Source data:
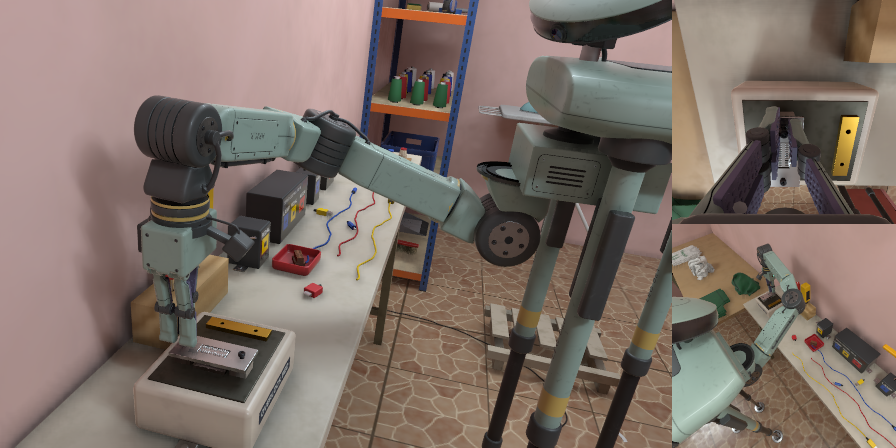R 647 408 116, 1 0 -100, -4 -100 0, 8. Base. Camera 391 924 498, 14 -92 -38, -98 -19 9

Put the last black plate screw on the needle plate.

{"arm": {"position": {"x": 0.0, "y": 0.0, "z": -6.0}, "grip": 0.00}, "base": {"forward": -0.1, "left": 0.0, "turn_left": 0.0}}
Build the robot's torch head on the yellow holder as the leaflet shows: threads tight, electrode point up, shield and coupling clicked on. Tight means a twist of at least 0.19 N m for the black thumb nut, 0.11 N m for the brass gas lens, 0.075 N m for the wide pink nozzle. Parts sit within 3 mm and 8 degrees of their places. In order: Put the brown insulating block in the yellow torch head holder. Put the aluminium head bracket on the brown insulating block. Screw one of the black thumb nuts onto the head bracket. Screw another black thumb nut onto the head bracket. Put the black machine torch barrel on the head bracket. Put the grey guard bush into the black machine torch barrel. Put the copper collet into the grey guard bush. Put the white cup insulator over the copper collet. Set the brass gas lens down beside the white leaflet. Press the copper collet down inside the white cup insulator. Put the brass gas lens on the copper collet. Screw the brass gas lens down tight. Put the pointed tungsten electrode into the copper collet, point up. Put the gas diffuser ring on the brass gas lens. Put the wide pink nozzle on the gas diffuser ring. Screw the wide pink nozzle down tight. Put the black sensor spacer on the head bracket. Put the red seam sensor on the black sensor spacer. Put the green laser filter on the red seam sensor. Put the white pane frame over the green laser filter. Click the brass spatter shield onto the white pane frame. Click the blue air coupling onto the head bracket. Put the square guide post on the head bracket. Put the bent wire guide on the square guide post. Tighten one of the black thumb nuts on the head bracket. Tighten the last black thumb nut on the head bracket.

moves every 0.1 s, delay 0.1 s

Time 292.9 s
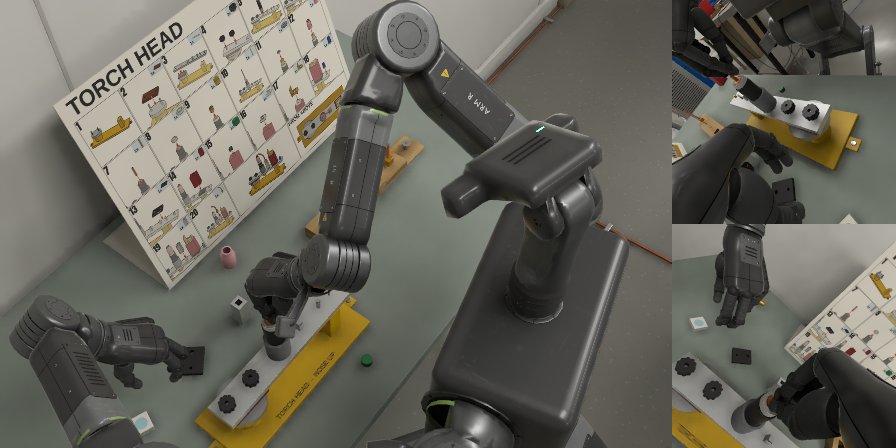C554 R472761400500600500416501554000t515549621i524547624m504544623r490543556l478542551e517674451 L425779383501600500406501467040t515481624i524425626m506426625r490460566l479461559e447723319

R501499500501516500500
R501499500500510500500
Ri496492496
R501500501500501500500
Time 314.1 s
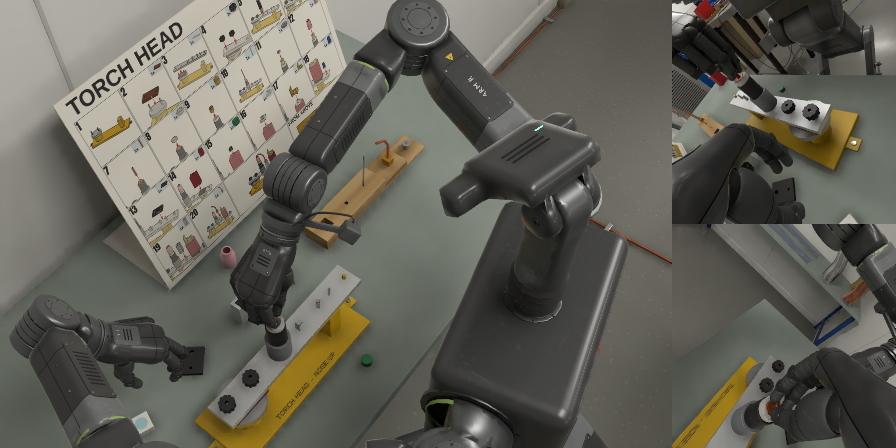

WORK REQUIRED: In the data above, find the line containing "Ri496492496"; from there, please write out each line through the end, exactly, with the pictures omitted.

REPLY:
Ri496492496
R501500501500501500500
Time 314.1 s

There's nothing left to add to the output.